Por: Ronald Junior

Bayonetta é sem sobra de dúvidas uma obra-prima do gênero Hack and Slash e que infelizmente só fui jogar anos depois de seu lançamento, mas antes tarde do que nunca. Bayonetta é um show de carisma, exagero, sensualidade e possui um combate impecável com o selo Platinum Games de qualidade e assinado por Hideki Kamiya. Lançado em 29 de outubro de 2009, a aventura da nossa amada bruxa umbra foi aclamada pela mídia especializada e também pelos os jogadores, chegando a ser considerado um dos melhores em um gênero dominado na época por God of War e o filho mais velho de Kamiya, Devil May Cry.

Atualmente, Bayonetta é uma franquia bem estabelecida com o segundo capitulo bem sucedido, sendo até indicado a jogo do ano em 2014 junto com Dark Souls II e Dragon Age: Iquisition(que foi o vencedor), e com um terceiro capitulo ainda em desenvolvimento com apenas um teaser revelado. Agora chega de papo e vamos ao que interessa. Chegou a hora de analisarmos o jogo que deu origem a isso tudo.

Bayonetta screenshot 1

Combate agressivo e elegante

Não tem com iniciar essa análise sem antes rasgar elogios para o seu combate incrível. Ele é simples o suficiente para os novatos do gênero se habituarem sem muita dificuldade e denso o bastante para os veteranos se esbaldarem criando combos longos absurdos. O combate é dinâmica e inteligente, e requer a atenção do jogador. A esquiva é uma habilidade essencial para o êxito nas lutas, já que com ela você abrira brechas para contra-atacar. Usada no timing certo, você terá acesso ao “Witch Time”, uma habilidade que desacelera o tempo deixando os inimigos completamente indefesos.

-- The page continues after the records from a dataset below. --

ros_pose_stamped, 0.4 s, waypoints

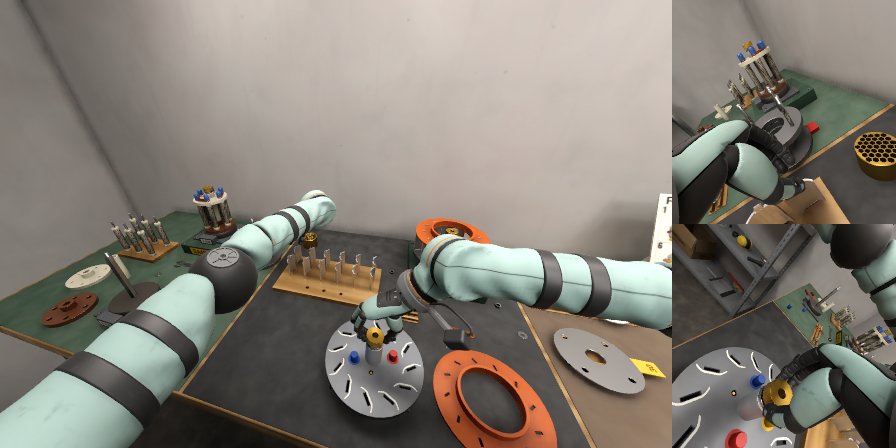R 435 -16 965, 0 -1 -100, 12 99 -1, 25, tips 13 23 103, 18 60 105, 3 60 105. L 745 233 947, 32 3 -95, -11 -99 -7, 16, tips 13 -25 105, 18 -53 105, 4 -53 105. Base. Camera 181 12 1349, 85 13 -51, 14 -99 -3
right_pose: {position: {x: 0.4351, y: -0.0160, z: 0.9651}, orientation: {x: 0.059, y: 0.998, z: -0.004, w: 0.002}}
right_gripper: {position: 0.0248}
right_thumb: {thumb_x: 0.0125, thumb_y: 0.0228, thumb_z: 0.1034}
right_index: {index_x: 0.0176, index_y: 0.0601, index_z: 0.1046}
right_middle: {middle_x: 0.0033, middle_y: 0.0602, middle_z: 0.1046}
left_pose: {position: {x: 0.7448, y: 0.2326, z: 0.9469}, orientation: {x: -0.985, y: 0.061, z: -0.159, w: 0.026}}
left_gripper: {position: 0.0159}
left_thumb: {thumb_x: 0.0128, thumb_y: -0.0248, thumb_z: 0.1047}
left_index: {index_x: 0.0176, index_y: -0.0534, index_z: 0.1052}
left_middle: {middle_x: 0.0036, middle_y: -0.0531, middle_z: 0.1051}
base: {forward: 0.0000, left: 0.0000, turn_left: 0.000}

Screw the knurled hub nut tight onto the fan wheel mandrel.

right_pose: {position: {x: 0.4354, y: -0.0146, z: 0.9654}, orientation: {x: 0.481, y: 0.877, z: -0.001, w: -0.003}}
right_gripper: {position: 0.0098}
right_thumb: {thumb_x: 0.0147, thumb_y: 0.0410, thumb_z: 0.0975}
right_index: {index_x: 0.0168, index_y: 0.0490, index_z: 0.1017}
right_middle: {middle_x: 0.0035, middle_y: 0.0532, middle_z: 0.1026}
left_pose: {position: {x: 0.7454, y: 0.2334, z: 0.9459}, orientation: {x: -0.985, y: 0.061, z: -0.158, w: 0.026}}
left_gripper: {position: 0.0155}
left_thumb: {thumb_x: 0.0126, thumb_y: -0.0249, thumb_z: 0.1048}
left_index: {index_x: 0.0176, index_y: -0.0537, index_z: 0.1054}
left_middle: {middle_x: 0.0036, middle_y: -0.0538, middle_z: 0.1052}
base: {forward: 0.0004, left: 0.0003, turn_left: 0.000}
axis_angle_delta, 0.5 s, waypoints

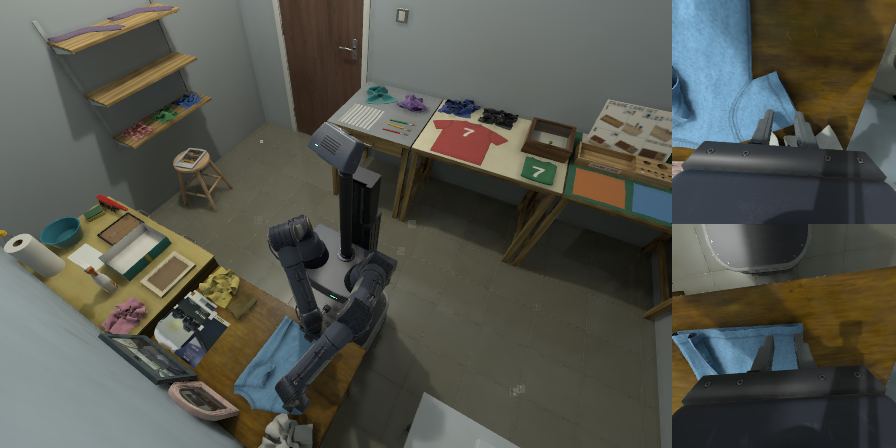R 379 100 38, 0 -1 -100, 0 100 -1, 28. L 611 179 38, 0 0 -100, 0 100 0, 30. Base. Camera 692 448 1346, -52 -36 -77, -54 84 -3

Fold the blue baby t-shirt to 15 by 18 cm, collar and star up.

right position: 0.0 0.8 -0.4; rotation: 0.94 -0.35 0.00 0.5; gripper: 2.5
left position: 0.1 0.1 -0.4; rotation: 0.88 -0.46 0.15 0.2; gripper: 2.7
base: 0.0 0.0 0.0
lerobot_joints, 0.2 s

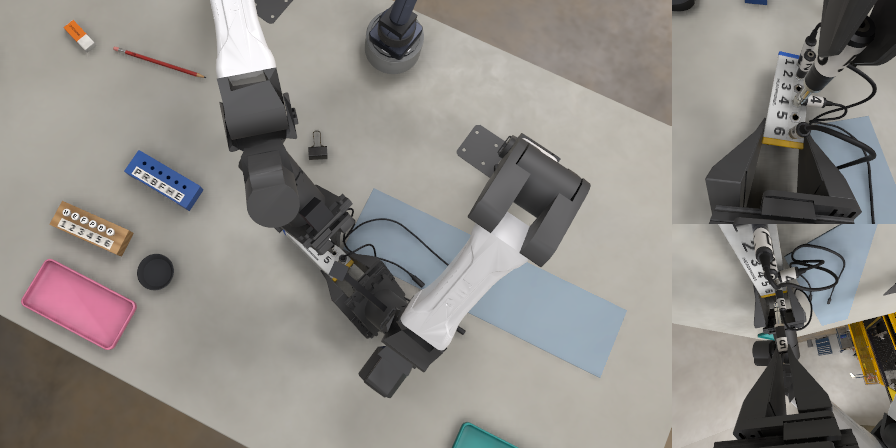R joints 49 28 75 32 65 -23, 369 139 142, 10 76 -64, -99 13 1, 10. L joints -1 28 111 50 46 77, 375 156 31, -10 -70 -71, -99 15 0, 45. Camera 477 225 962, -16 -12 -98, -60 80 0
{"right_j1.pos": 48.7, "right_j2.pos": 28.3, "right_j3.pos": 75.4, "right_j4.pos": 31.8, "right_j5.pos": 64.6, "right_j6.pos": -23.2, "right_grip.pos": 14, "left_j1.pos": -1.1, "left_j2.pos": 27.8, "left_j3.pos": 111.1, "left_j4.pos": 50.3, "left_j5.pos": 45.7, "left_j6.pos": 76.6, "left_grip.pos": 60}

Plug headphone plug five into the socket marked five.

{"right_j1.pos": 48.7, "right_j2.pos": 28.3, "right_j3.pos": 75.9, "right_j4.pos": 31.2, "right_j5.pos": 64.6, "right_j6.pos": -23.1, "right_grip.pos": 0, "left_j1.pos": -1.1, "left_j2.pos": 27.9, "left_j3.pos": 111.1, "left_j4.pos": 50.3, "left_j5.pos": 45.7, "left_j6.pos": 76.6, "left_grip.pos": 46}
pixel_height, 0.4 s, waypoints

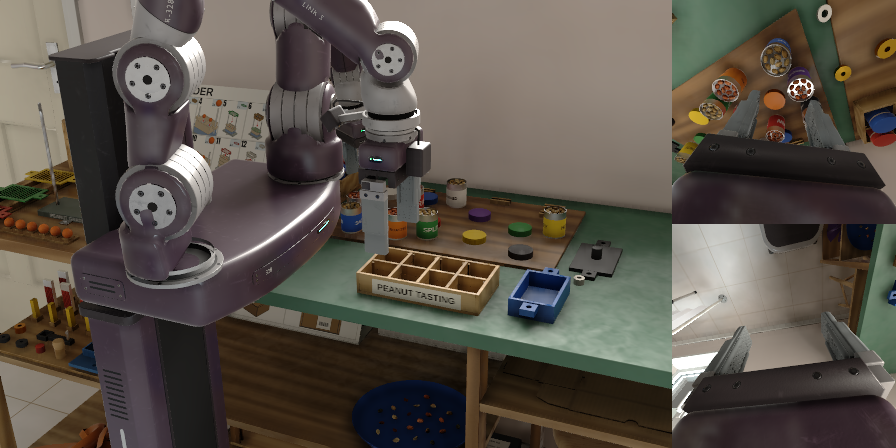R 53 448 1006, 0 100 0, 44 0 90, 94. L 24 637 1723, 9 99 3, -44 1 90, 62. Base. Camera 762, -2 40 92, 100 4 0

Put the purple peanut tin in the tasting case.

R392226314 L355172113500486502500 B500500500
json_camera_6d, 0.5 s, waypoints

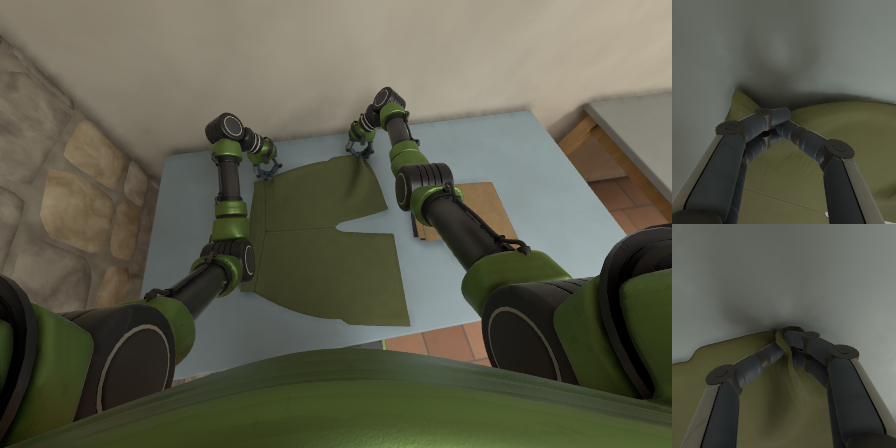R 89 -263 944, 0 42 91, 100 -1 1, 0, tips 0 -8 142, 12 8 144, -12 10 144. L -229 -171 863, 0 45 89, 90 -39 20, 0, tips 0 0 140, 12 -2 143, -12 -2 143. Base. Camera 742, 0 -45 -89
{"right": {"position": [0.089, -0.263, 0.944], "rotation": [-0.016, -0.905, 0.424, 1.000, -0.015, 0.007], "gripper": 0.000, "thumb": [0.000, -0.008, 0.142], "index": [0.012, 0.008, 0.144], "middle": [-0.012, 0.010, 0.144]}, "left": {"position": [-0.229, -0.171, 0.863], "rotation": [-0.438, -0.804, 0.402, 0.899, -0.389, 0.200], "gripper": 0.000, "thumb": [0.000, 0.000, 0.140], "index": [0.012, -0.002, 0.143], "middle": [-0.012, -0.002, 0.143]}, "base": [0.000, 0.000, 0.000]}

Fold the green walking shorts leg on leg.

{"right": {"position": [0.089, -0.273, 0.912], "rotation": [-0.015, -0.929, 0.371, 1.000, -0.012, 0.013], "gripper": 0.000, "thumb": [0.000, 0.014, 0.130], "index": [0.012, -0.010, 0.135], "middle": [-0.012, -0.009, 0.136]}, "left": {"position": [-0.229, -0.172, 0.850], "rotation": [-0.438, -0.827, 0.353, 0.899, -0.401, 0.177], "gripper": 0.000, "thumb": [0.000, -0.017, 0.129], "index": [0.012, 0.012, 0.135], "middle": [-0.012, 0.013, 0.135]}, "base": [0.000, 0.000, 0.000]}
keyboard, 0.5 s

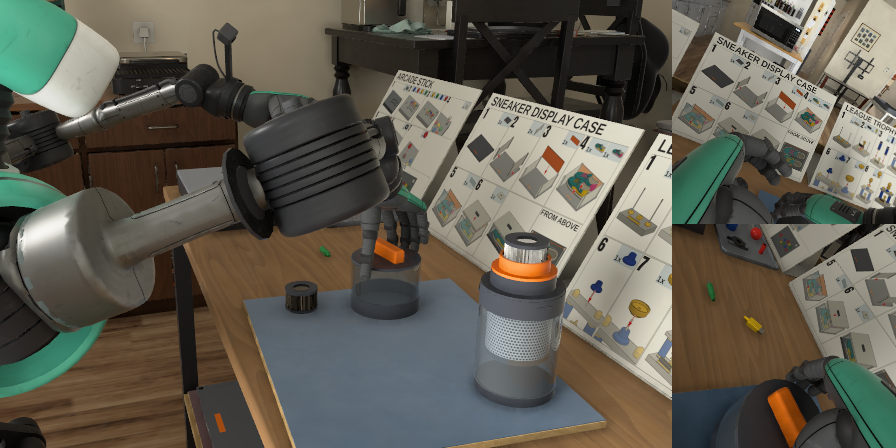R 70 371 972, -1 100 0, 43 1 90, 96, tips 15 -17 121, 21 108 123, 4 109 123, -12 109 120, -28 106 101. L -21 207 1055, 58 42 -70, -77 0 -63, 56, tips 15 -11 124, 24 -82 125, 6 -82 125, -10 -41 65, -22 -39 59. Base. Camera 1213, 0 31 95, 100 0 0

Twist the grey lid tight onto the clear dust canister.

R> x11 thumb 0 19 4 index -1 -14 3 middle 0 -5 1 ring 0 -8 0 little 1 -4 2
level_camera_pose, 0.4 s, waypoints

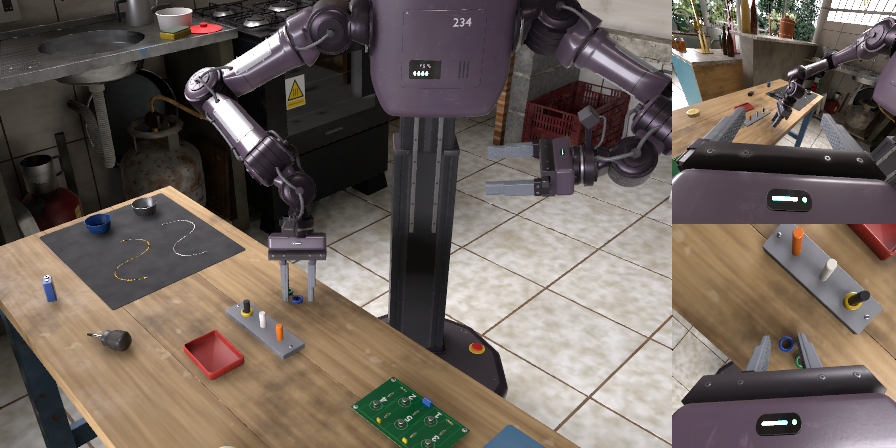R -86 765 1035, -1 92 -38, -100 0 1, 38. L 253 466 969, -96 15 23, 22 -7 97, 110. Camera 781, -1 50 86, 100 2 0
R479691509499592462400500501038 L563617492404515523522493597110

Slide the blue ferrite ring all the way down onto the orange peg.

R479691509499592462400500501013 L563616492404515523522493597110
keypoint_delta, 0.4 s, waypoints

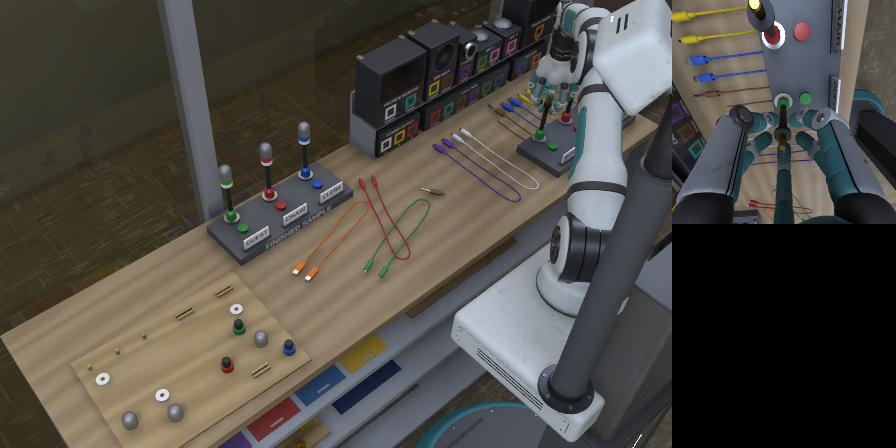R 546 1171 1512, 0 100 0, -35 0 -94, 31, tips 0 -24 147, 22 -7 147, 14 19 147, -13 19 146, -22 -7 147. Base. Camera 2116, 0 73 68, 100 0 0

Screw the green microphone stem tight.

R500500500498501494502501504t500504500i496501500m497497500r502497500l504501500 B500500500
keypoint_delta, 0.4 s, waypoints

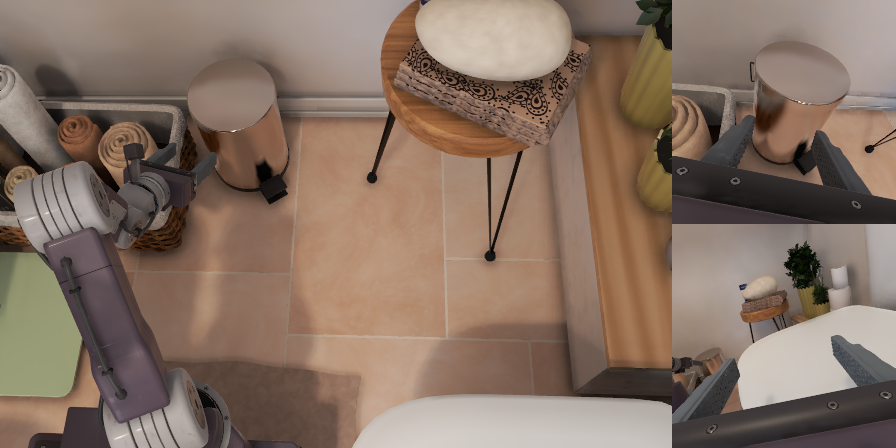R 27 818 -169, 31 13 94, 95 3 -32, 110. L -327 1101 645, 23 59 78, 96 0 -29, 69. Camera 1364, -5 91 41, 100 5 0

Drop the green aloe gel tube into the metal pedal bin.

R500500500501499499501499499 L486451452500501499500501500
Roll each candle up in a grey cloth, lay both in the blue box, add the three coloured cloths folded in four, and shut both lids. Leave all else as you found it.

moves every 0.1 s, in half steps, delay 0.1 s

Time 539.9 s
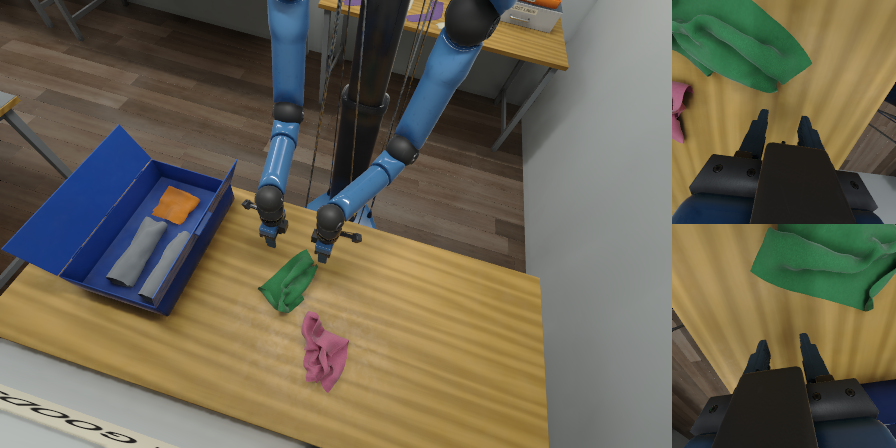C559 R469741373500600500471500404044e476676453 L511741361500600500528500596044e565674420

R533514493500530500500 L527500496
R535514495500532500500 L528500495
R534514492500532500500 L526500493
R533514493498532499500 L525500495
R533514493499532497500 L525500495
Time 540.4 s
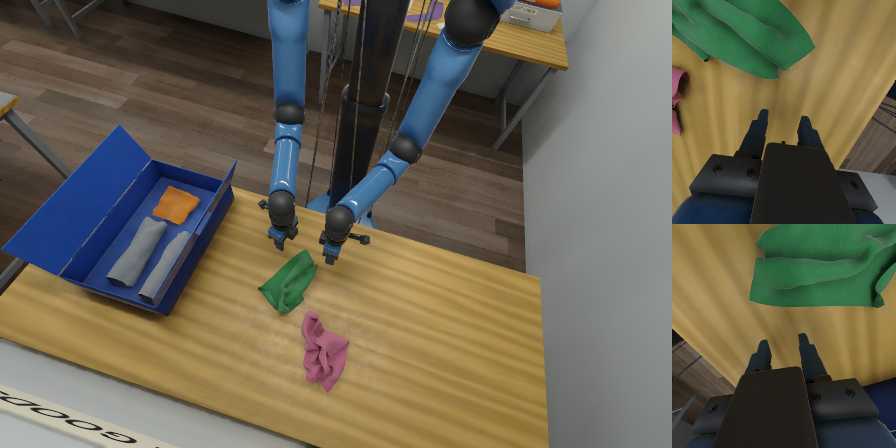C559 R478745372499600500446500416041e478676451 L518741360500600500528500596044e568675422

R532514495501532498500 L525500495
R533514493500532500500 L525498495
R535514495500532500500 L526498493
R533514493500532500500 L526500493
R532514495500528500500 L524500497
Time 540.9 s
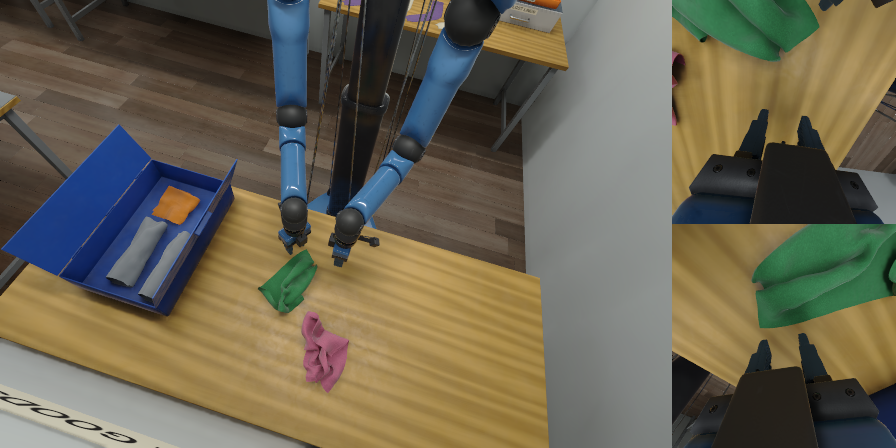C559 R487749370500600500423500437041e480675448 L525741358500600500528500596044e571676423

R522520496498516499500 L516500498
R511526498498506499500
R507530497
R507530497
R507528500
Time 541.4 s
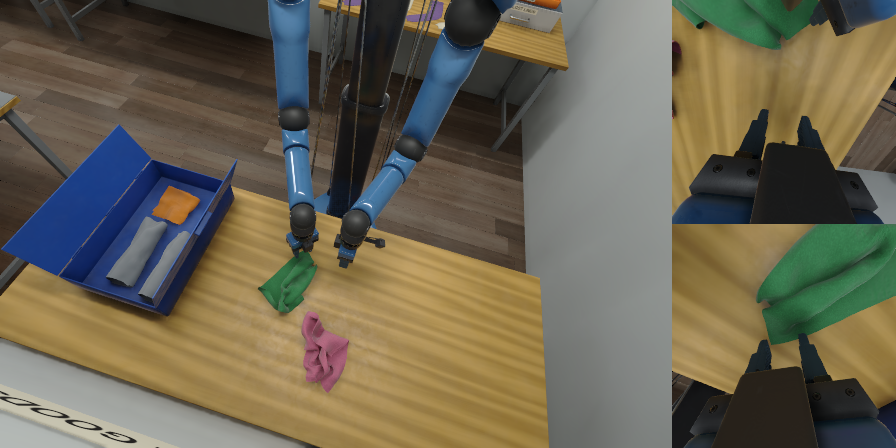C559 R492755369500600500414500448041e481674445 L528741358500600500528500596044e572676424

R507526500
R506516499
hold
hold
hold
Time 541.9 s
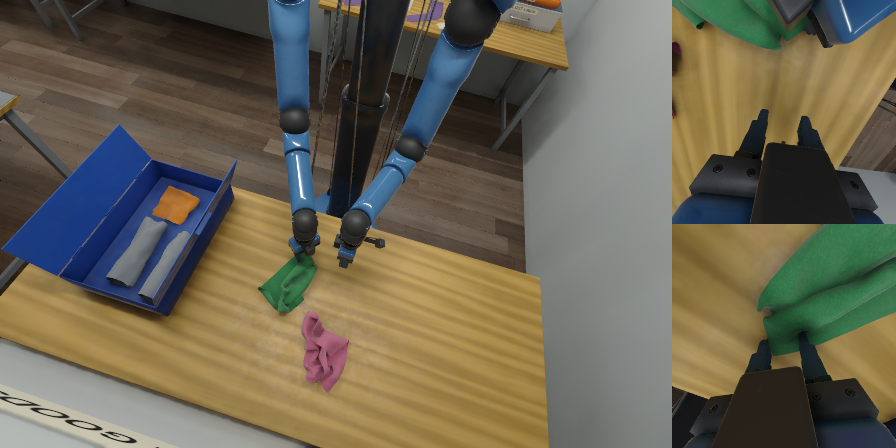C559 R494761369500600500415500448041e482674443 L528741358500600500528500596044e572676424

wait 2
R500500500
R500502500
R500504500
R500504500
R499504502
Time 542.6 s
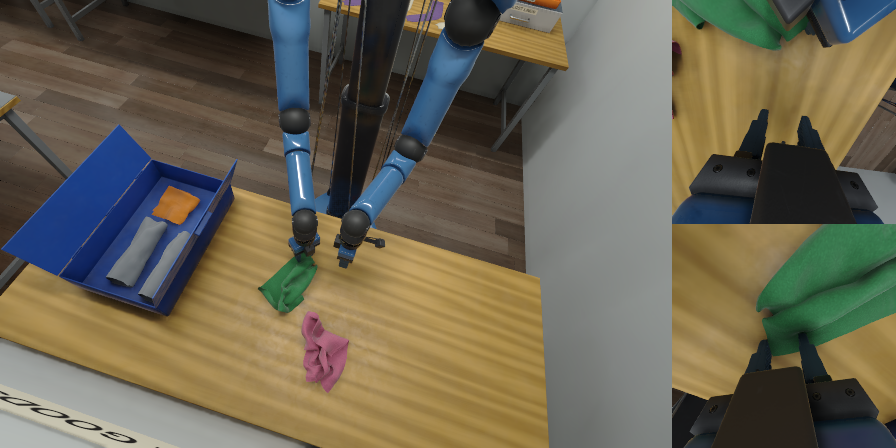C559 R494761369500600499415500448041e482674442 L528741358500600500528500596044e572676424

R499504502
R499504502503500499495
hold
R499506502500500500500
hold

O número de armas disponíveis é bom e elas são bem variadas, indo de um revolver a um chicote de serpente. Você pode configurar dois sets de armas no menu de equipamentos e alternar entre eles a qualquer momento com um simples aperta de botão. Para desbloquear novas armas é necessário encontrar os fragmentos de LPs escondidos nos cenários.

Bayonetta screenshot 2

Infelizmente, o maior inimigo aqui é a câmera. Mesmo travando a mira em uma criatura, nem sempre ela estará em seu campo de visão. Em um jogo onde atenção é crucial, a câmera teimosa te deixar frustrado, e o problema se agrava ainda mais no modo Hard onde o número de inimigos é maior e o intervalo que eles atacam é menor.

Devil May Cry com bruxas?

Não tem como negar a semelhança com Devil May Cry, como já mencionado no início, ambos os jogos são criações de Hideki Kamiya, mas vamos deixar bem claro. Bayonetta não é um cópia descarada da saga do filho de Sparda, mas é nítido que ambos os jogos partilham da mesma essência. É possível notar isso no ritmo do combate, o estilo debochado de Bayonetta e também nas extravagâncias, como lutar em cima de um míssil. Mesmo com essas semelhanças, Bayonetta é uma aventura legítima que possui seus méritos.

Veredito

Bayonetta foi o título que colocou a Platinum Games no radar mundial da indústria. Depois de jogar por várias horas pude entender os analistas que o apontaram como um dos melhores jogos do gênero. A gameplay espetacular, o universo excêntrico e a protagonista carismática fazem de Bayonetta um jogo memorável e que vale a pena jogar mais de uma vez. Para quem nunca jogou, seja por nunca ter tido a oportunidade ou até mesmo por preconceito pela semelhanças com Devil May Cry, recomendo que de uma chance. Amenos que você não curta jogos de Hack and Slash, Bayonetta irá conquistar.

Bayonetta está disponível para PS3, Xbox 360, PS4, Xbox One, Wii U, Switch e PC.